The B. in question happened to belong to Bartholomew Quentin Simpson. Named after his maternal grandfather, Bart Simpson had been ten years old when the other Bart Simpson first appeared on local TV screens, thereby consigning Sedona’s Bart Simpson to a peculiar form of childhood hell. Subjected to unending teasing, he stopped answering to any name but his first initial, since using both of them, B.Q., didn’t work for him, either. The one initialed B. had retreated into the solitary solace that computers had to offer. By seventh grade, he had taken apart his father’s old Commodore 64 computer and put it back together.

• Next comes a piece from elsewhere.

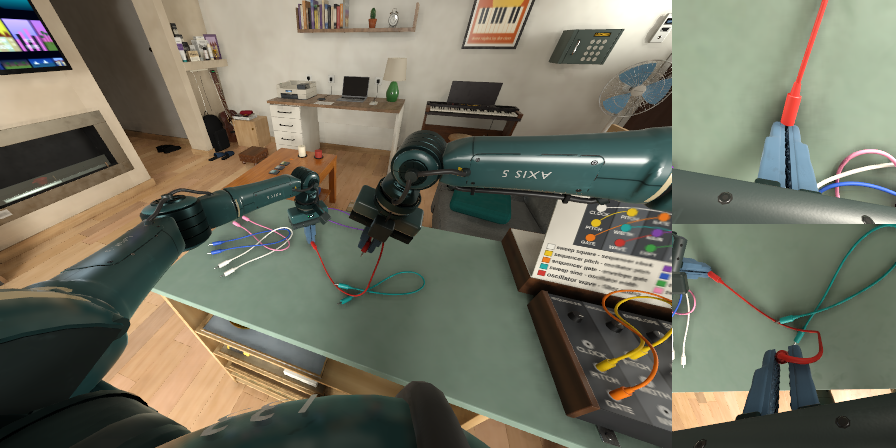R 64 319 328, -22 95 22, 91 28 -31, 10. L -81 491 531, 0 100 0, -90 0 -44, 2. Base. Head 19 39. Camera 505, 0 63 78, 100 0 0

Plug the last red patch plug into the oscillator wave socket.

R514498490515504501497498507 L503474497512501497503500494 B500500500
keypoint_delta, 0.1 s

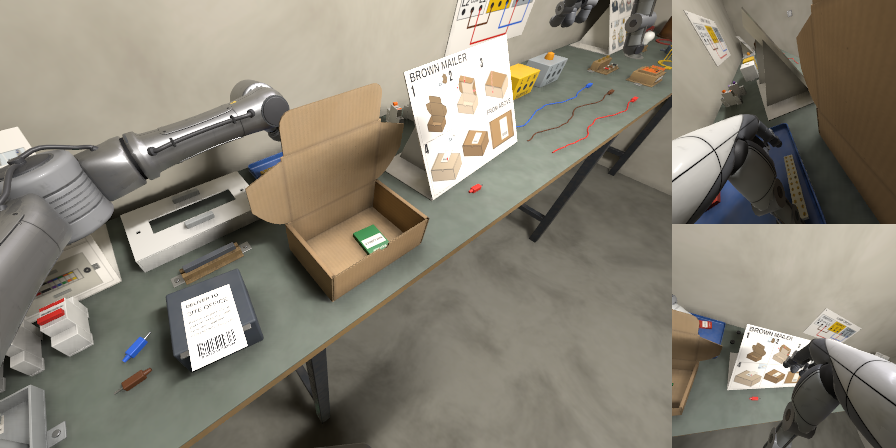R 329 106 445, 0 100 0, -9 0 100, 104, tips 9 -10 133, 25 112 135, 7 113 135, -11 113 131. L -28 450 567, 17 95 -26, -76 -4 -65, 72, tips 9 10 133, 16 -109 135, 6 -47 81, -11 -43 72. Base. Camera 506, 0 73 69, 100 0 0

By eighth grade, B. Simpson had taught himself to write computer code. To his parents’ dismay, he had dropped out of high school his junior year after selling his first video game to Nintendo. He had gone to work for them long enough and well enough that he’d been able to “retire” at age twenty-eight. He had returned to the Sedona area, where, although he had never played golf, he bought himself a golf-course-view home. Rather than hitting the links, he had started his own computer security firm called High Noon Enterprises. His company motto was “It takes a hacker to catch a hacker.”

Now that B. Simpson was back in town, he easily could have been one of Sedona’s most eligible bachelors, except no one really knew he was there. He lived alone and worked odd hours, usually coming into the Sugarloaf for breakfast just as Edie and Bob Larson were closing down for the day. It was Bob who had brought B. Simpson’s painful childhood history and the existence of High Noon Enterprises to Ali’s attention.

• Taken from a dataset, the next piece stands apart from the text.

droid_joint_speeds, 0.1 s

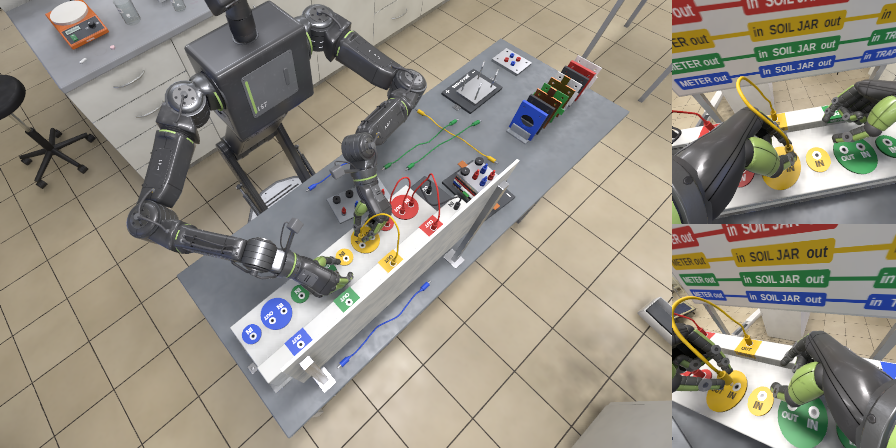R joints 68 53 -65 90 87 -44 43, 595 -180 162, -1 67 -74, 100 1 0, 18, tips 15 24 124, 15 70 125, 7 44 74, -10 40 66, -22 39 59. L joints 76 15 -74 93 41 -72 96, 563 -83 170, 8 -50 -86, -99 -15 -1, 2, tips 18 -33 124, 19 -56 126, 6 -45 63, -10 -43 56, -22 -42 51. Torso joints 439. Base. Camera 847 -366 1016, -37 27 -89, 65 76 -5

“The way I understand it, he’s sort of like an Internet version of an old-fashioned gunslinger,” Bob Larson had told his daughter. “As much time as you spend online, you should probably have someone like him in your corner. I wouldn’t be surprised if someone shipped you one of those awful viruses. Or worms.”

In the end, Ali had signed up with B.’s High Noon Enterprises more to shut her father up than because she was worried about being hacked. In the three months since she’d been a paying customer, it had seemed like a needless expense. As far as she could see, preventing cyber crime seemed about as exciting as watching grass grow.